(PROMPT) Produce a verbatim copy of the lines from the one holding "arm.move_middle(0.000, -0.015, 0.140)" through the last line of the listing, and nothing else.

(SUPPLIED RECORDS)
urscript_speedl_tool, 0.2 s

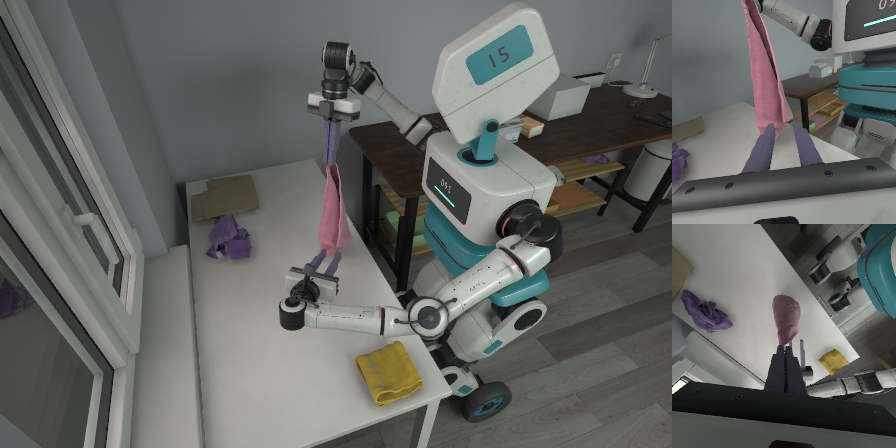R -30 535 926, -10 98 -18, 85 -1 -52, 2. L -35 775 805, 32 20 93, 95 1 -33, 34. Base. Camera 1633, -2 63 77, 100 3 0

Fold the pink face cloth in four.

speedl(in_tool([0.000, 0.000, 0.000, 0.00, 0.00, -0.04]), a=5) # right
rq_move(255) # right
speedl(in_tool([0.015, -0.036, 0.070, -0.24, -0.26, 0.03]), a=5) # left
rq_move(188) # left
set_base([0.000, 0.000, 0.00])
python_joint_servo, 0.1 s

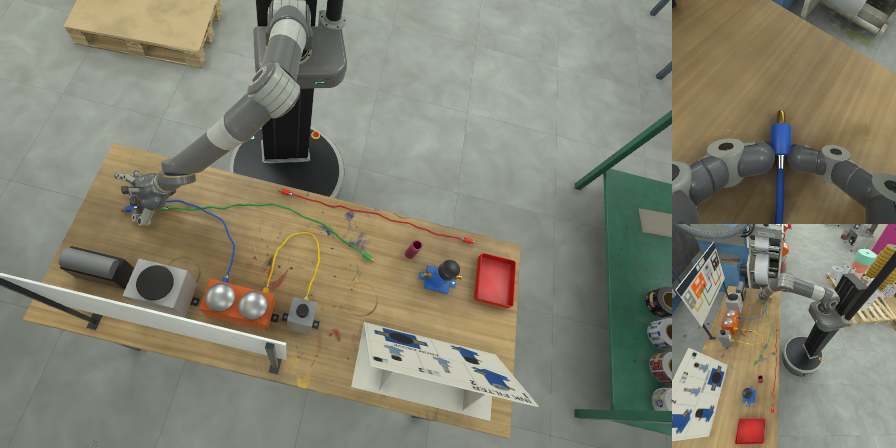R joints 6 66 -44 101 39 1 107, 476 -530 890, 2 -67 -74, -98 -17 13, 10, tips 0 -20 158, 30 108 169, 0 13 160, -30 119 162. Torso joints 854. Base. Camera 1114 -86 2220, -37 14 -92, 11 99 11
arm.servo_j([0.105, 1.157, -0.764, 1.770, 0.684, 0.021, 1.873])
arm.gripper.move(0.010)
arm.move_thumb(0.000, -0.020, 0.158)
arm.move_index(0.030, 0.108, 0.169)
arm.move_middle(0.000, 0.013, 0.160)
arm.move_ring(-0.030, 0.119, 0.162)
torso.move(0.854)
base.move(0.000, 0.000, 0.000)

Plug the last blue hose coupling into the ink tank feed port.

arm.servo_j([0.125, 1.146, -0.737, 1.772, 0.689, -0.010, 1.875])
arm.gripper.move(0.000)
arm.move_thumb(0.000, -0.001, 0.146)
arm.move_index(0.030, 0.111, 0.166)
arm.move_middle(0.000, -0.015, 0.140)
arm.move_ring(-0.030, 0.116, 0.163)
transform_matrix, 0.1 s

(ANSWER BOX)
arm.move_middle(0.000, -0.015, 0.140)
arm.move_ring(-0.030, 0.116, 0.163)
transform_matrix, 0.1 s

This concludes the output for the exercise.